After nearly three years of bitter negotiations and looming lawsuits, the county appears to be dropping its bid to supplant the city of Vero Beach as water and sewer supplier for thousands of customers on the south island.

At the Sept. 10 county commission meeting, commissioners agreed with former county attorney Alan Polackwich that going to court to resolve the intractable dispute does not make sense.

Polackwich, who emerged from retirement to walk commissioners through a memo he wrote on Aug. 1 summarizing the history of the controversy, said in his opinion the county is in the right on the matter but that he could not recommend a lawsuit because “the public, with good reason, has no tolerance for protracted, expensive litigation between two local governments that exist to serve the public interest,” and because the location of the territory would make it hard for the county to provide service without city cooperation.

He suggested – and the commission concurred – that the county cede the issue to Vero Beach with the caveat the city agree to charge county rates for water and sewer service and reduce its so-called “equalization fee surcharge” from 6 percent to 3 percent.

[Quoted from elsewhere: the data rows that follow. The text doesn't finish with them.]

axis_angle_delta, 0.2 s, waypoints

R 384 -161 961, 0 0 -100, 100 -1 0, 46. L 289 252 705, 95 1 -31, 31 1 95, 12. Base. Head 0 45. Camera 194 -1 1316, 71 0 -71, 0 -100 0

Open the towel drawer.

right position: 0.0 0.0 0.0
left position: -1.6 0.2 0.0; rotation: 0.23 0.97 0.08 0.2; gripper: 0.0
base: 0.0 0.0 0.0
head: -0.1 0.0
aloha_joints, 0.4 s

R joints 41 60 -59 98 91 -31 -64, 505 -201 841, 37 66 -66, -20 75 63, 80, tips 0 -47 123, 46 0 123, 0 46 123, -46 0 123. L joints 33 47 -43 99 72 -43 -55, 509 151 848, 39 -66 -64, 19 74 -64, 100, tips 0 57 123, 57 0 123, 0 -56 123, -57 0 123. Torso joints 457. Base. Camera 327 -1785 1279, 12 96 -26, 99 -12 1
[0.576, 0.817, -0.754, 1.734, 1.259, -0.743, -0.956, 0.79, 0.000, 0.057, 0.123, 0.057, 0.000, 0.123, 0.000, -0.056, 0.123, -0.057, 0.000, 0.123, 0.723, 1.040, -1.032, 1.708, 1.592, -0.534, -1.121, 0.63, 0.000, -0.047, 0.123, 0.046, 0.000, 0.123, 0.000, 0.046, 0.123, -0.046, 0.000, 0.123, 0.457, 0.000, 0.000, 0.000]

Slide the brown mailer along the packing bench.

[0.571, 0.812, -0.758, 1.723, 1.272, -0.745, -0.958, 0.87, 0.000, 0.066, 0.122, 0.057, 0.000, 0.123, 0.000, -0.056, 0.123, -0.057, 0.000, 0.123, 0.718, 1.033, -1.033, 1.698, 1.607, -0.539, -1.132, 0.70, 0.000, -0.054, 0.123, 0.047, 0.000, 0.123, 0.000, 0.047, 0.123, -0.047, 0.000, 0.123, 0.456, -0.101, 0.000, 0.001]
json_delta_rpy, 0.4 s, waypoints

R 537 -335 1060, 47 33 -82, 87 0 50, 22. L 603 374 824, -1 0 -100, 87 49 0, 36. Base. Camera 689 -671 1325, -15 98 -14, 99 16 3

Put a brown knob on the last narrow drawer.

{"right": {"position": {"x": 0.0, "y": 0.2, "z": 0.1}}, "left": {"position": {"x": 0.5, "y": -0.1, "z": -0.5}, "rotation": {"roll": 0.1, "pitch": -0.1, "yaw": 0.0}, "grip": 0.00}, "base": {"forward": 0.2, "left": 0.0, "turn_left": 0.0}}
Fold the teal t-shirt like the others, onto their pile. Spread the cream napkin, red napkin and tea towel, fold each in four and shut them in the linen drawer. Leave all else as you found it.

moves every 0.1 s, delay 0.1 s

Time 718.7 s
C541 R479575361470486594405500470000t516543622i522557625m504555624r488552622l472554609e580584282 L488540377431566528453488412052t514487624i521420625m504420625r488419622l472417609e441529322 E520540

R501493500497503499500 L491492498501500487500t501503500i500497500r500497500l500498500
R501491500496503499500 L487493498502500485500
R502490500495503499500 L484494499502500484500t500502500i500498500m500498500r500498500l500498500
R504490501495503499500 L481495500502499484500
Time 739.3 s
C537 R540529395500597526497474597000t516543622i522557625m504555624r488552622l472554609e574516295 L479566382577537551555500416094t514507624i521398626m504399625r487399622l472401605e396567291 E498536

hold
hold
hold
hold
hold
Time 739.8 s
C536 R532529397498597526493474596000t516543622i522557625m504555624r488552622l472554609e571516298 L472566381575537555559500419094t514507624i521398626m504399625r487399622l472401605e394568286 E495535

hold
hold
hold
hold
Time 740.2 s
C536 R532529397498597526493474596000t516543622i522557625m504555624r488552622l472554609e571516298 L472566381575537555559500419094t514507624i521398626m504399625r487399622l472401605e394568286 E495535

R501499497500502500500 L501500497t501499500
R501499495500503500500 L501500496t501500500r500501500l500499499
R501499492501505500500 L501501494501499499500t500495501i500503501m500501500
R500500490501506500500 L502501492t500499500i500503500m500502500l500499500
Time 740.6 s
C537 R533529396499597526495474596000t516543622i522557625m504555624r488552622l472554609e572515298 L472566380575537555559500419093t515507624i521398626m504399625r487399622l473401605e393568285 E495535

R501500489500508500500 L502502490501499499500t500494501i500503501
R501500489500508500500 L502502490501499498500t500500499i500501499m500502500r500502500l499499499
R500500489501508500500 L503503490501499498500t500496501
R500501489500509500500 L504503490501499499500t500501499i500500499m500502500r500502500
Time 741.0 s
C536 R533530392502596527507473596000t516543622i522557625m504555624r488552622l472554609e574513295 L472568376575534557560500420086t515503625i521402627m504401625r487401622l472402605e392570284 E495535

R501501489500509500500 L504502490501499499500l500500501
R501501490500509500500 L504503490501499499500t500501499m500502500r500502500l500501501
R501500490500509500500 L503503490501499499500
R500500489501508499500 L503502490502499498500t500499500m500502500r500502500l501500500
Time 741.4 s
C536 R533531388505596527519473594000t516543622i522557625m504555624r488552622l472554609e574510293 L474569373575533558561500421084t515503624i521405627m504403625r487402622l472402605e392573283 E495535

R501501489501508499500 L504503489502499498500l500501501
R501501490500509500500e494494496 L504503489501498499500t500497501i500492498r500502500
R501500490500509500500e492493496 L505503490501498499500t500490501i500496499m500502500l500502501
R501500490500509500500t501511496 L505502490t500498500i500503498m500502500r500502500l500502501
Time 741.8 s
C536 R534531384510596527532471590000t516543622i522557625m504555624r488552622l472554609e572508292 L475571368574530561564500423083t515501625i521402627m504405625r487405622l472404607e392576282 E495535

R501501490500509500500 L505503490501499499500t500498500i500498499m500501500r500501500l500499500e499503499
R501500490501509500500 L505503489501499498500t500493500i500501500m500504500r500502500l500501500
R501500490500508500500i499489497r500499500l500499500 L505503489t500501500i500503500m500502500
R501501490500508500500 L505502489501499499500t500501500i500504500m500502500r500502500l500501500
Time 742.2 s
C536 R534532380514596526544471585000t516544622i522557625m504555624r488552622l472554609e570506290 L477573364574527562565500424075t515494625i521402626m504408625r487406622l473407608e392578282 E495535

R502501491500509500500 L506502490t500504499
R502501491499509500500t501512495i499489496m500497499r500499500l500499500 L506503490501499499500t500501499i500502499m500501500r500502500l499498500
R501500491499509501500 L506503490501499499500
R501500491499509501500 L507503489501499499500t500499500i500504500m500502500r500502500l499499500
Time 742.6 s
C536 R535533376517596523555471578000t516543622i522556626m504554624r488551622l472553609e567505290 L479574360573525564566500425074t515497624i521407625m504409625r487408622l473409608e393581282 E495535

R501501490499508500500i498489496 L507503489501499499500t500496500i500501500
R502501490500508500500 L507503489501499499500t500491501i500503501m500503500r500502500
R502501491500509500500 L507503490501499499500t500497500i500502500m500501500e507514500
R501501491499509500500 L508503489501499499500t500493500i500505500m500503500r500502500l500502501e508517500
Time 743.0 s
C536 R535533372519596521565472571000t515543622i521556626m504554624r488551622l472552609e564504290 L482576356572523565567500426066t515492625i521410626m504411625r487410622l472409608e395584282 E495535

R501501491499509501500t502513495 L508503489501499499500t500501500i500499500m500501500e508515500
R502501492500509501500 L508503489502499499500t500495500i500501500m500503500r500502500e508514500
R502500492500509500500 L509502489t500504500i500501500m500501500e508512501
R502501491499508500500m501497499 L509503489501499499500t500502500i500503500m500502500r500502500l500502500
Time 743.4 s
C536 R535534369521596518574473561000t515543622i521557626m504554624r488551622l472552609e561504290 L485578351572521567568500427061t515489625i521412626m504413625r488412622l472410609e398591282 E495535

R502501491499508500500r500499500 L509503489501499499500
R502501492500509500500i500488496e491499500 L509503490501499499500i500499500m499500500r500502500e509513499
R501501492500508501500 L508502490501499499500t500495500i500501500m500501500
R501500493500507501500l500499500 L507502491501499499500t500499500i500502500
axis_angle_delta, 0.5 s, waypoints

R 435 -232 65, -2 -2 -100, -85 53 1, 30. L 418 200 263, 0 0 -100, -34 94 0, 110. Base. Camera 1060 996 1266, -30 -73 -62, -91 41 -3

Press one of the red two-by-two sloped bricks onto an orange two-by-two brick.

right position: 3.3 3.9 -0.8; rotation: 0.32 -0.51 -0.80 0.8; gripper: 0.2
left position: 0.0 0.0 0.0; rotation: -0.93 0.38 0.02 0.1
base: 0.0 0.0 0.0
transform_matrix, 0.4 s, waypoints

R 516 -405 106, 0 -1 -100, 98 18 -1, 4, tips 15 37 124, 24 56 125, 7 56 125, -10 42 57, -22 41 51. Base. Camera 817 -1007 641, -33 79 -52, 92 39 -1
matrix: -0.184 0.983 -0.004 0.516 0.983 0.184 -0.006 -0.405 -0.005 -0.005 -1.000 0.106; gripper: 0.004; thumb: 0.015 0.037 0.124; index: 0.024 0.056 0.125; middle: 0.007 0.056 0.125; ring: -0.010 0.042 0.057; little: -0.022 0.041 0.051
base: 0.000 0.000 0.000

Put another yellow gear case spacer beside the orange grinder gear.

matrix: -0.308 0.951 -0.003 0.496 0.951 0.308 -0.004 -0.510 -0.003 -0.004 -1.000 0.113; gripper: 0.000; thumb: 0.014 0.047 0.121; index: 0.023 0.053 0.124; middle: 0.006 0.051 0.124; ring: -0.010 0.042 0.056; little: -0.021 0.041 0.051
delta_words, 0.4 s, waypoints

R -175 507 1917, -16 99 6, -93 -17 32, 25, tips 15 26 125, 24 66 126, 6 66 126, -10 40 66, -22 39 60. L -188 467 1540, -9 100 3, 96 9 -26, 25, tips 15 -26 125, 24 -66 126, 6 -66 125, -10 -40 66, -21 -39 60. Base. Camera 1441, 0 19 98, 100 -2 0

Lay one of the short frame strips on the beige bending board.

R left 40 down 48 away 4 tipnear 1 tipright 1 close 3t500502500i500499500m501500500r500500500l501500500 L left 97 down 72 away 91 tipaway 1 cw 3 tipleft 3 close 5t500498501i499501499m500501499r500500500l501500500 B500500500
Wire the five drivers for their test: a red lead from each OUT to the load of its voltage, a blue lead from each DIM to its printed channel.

As its part of the deal, the county would also reduce its franchise fee from 6 percent to 3 percent, so south islanders would pay the same rates as other county residents.

Whether this proposal ends the long-running dispute, however, remains to be seen.  While current county attorney Dylan Reingold is drafting an agreement that can be presented to the Vero City Council, Vero city manager Jim O’Connor said the city would not reduce its surcharge because the county charges Sebastian 6 percent, and Vero Beach wants no less.

The commission did not specify what it would do if the city declined to reduce the surcharge.

The roots of the dispute go back to March 1987. At that time, the county, which did not have a well-developed utility system, granted the city a 30-year franchise to provide water and wastewater service to the south island and other unincorporated mainland areas adjacent to the city.

The city successfully provided services but by 2009 the county utility system had become larger than the city’s and was charging lower rates. Residents asked the county to look ahead and plan to take over service when the franchise agreement expires in 2017. On April 5, 2011, the commission voted to take over service when the franchise period ends, and notified the city of its intent.

Less than two weeks later the city responded with a letter from an outside utility attorney saying despite the 30-year period of the agreement, the city can continue to serve the areas of the county it now serves forever. “I am of the opinion that the City’s exclusive right to provide water and sewer service to the South Beach area exists and will continue to exist unabated whether or not the County’s franchises terminate,” Thomas Cloud of the Gray Robinson law firm wrote in a memo to Vero Beach Water and Sewer Director Rob Bolton.

The county hired its own outside utility attorney who concluded the opposite.

Trying to work around the dispute, the county broached the idea of buying the city’s water and sewer system to merge with its own, but the city wanted $50 million more than what the county believed the system was worth.

Part of the valuation disagreement revolved around differing opinions about what water and sewer infrastructure the city actually owns on the south barrier island.

According to Polackwich’s memo, “The city paid for and constructed very little of the infrastructure, particularly the infrastructure within the subdivisions along A1A, which was constructed by developers. The City does not have bills of sale or other evidence of ownership for most of the infrastructure. The City Manager claims that by maintaining the infrastructure over the years, the City has become the owner [but] the County’s position is that maintenance does not equal ownership.”

After the merger talks collapsed, Polackwich continued to negotiate with the city to reach an agreement about who will provide service to the south island in 2017 and afterward.

In January, the county asked residents whether they wanted city or county service after the franchise agreement ends and, according to Polackwich, “76.6 percent of those responding indicated they want to receive service from the county.”

Despite the poll, Polackwich said City Manager O’Connor’s position “hardened” in June.